Arthur Miller’s The Price Reveals The Cost Of Life Decisions The Price, Wyndham’s Theatre 4
Image: Nobby Clark

Arthur Miller’s 1968 play The Price may not be as celebrated as the likes of Death of a Salesman or All My Sons, but it’s another substantial work dealing with family conflict, moral choices and the flaws of the capitalist system. It also contains an uncharacteristically large amount of humour.

Image: Nobby Clark

The drama revolves around two brothers, Victor and Walter Franz, one a beat cop coming up to retirement, the other a prosperous careerist surgeon.

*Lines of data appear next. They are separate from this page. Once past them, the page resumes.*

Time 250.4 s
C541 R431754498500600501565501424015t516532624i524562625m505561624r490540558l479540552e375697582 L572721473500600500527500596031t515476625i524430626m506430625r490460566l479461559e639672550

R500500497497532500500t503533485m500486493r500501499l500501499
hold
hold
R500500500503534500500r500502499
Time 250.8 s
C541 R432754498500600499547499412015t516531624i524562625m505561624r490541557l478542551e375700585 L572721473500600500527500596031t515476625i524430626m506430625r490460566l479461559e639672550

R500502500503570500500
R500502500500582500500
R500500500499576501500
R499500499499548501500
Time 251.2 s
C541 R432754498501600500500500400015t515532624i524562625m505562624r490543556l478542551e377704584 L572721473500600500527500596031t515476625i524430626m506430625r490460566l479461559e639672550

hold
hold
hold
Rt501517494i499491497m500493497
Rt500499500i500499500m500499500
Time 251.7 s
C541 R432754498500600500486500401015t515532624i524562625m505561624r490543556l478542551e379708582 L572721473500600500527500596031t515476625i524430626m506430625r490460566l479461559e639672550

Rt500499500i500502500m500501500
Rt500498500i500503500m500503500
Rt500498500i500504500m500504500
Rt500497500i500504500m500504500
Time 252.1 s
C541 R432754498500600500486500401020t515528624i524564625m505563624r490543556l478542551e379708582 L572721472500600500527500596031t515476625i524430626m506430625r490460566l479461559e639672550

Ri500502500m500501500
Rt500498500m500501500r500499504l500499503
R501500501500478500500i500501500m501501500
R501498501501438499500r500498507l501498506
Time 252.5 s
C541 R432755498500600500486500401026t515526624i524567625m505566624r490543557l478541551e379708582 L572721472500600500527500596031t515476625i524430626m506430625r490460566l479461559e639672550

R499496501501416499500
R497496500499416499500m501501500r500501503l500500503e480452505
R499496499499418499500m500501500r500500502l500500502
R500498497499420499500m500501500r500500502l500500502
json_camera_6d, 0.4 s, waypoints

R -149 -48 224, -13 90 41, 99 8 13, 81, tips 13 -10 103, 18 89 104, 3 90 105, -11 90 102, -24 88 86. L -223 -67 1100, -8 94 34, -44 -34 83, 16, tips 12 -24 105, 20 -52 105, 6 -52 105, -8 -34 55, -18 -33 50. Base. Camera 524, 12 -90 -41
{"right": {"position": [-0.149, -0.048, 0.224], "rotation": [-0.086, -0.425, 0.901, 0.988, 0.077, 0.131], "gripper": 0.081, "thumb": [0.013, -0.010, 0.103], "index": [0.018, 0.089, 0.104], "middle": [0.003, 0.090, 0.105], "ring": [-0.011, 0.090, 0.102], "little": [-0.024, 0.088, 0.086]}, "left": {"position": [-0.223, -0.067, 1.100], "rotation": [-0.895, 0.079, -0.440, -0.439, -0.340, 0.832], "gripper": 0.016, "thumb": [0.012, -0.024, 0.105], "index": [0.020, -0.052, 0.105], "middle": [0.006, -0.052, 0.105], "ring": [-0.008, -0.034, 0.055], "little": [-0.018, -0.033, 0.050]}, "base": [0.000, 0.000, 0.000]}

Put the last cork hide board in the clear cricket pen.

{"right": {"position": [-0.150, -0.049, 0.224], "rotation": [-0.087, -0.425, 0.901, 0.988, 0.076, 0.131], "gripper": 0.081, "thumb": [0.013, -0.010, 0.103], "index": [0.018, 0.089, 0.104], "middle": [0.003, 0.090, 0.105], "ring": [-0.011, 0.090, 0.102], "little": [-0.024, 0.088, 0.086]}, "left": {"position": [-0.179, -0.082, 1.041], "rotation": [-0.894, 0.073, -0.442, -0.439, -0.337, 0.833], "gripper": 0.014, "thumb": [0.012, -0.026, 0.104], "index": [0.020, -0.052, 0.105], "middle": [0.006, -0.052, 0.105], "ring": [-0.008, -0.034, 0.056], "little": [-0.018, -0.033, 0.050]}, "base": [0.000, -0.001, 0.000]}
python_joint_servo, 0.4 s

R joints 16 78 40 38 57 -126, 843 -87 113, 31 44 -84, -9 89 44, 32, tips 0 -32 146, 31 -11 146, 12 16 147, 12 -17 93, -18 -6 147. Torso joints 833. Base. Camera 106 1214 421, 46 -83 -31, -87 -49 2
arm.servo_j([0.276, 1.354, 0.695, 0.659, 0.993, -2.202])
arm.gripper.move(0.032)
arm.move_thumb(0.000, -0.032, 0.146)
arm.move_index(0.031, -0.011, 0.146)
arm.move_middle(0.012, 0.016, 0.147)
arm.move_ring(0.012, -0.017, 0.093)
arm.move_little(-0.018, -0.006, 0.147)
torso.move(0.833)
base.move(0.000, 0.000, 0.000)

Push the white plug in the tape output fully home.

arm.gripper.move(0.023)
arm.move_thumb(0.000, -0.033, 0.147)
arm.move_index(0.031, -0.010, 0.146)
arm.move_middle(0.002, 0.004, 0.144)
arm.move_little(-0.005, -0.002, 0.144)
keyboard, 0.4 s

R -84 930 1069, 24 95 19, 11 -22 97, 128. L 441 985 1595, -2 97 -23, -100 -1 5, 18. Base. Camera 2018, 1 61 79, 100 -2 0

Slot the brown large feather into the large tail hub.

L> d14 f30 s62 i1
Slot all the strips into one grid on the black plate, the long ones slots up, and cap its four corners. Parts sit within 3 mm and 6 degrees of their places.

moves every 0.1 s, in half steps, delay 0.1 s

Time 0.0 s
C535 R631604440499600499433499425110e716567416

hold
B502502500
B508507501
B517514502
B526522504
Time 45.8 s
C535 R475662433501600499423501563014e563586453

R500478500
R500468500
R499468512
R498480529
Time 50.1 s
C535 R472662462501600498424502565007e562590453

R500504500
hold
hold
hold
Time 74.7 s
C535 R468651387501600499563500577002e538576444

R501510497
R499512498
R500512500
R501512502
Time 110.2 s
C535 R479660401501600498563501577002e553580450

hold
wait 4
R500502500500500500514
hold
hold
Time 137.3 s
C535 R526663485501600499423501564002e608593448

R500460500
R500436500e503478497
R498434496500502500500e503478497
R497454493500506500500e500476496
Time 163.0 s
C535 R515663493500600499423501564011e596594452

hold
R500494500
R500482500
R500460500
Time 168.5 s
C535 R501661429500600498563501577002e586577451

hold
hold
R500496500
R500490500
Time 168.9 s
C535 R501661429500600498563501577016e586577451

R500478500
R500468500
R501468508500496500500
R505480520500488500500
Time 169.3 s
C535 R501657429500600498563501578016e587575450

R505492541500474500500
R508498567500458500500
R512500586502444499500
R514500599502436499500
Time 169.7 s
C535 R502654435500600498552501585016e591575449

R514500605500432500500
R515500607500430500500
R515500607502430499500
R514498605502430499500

They meet for the first time in 16 years to sell their family furniture stored in the attic of a condemned New York brownstone. Longstanding simmering resentments rise to the surface as we learn of the devastating effects the Wall Street Crash had on the family’s fortunes and relationships.

Image: Nobby Clark

Jonathan Church’s excellent, slow-burning production retains our attention in a long play that tends towards the verbose and over-explanatory, but powerfully shows the price people pay for their key decisions in life. Simon Higlett’s extraordinary, cluttered design includes antique furniture literally hanging over the characters like the legacy of their past experiences.

Image: Nobby Clark

Brendan Coyle and Adrian Lukis compellingly convey the deep-seated tensions between the estranged brothers, with Sara Stewart as Victor’s dissatisfied wife Esther caught in the middle. But it is David Suchet, playing the wily 89-year-old Russian-Jewish furniture dealer Gregory Solomon, who steals the show with his vaudevillian-style patter, giving the play much-needed comic relief.

The Price, Wyndham’s Theatre, Charing Cross Road,  WC2H 0DA. Tickets £14.75–£127.25, until 27 April 2019.